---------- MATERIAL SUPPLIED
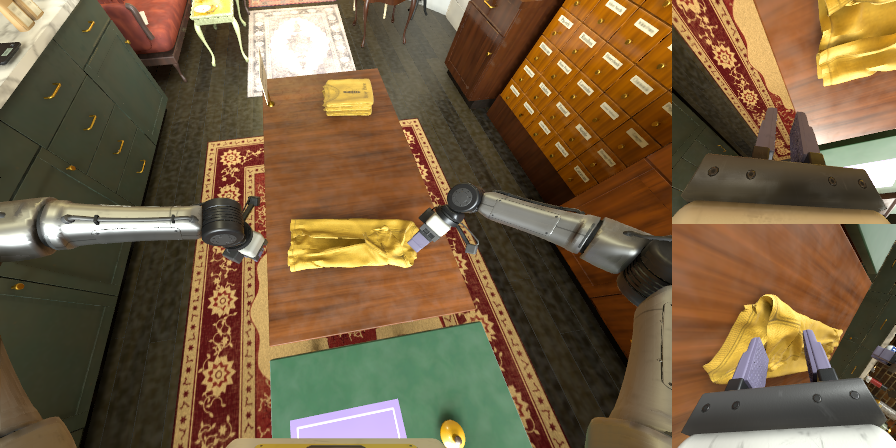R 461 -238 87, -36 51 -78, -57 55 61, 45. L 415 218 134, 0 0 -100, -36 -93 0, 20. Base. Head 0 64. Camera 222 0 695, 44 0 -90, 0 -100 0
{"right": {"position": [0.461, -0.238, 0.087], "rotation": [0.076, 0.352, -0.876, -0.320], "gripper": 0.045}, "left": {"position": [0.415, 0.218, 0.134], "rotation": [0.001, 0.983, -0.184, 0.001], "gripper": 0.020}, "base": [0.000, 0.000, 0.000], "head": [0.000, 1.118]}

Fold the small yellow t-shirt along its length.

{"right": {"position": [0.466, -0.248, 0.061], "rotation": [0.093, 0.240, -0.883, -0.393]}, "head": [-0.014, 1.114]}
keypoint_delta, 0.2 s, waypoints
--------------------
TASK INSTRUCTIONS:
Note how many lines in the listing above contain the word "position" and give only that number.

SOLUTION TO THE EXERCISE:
2